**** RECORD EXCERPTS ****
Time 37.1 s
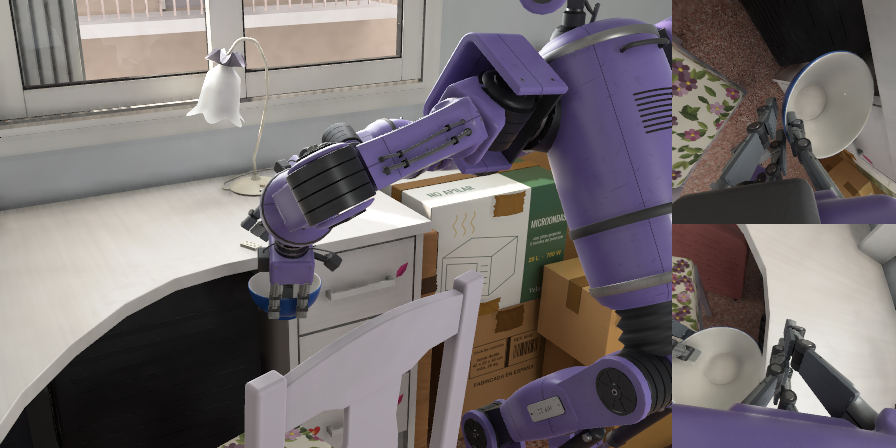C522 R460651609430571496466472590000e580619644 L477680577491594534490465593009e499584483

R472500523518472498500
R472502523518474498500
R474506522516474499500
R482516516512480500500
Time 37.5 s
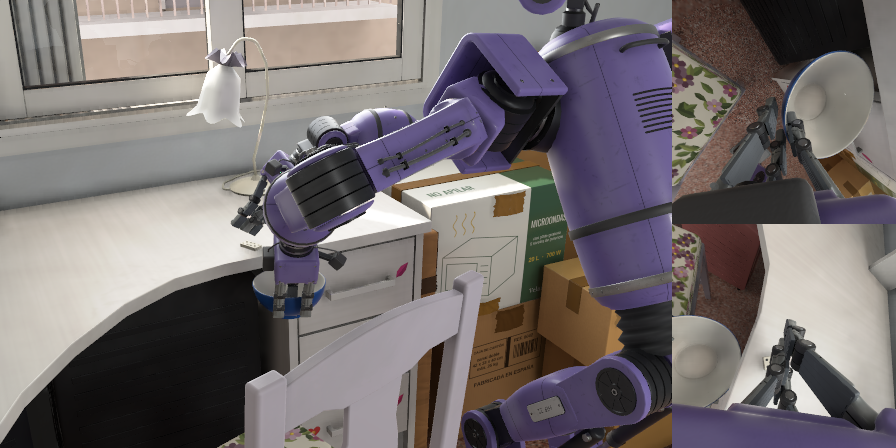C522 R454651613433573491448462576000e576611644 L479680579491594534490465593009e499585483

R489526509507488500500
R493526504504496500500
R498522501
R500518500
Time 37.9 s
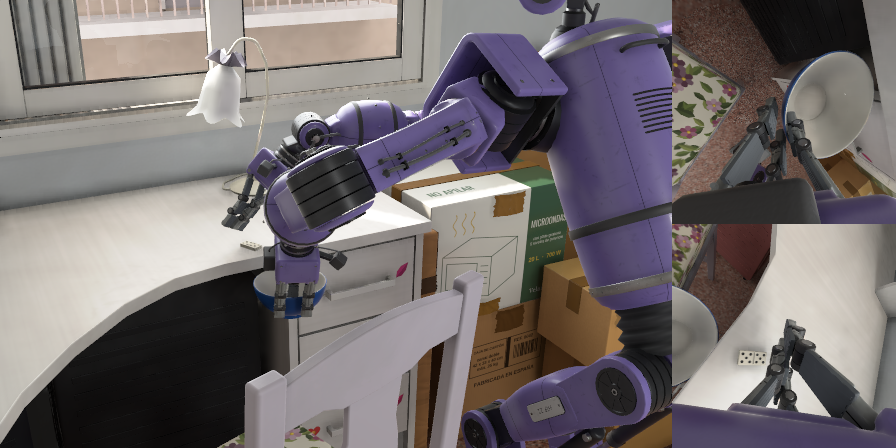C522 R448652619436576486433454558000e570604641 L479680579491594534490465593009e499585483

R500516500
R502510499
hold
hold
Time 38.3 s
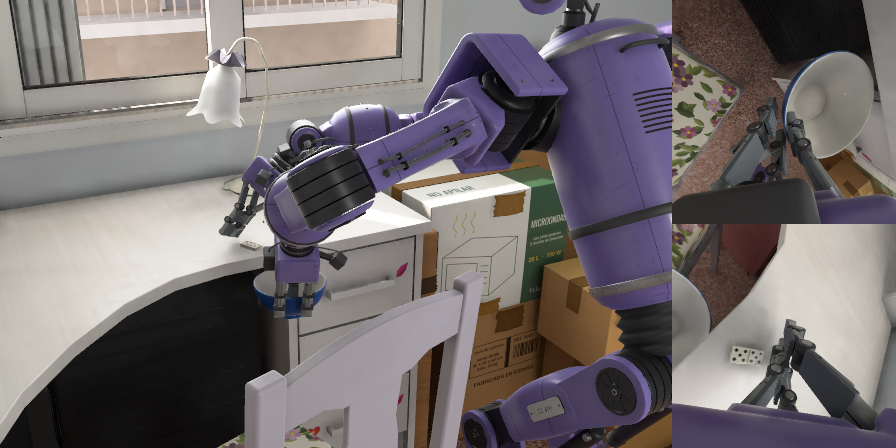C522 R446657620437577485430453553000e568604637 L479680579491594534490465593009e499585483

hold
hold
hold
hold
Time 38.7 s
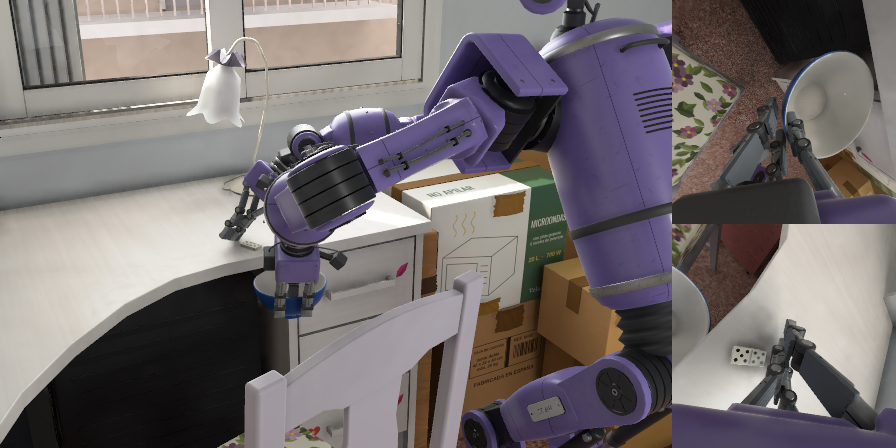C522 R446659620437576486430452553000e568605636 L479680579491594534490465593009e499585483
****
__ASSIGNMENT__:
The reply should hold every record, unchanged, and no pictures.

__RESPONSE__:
Time 37.1 s
C522 R460651609430571496466472590000e580619644 L477680577491594534490465593009e499584483

R472500523518472498500
R472502523518474498500
R474506522516474499500
R482516516512480500500
Time 37.5 s
C522 R454651613433573491448462576000e576611644 L479680579491594534490465593009e499585483

R489526509507488500500
R493526504504496500500
R498522501
R500518500
Time 37.9 s
C522 R448652619436576486433454558000e570604641 L479680579491594534490465593009e499585483

R500516500
R502510499
hold
hold
Time 38.3 s
C522 R446657620437577485430453553000e568604637 L479680579491594534490465593009e499585483

hold
hold
hold
hold
Time 38.7 s
C522 R446659620437576486430452553000e568605636 L479680579491594534490465593009e499585483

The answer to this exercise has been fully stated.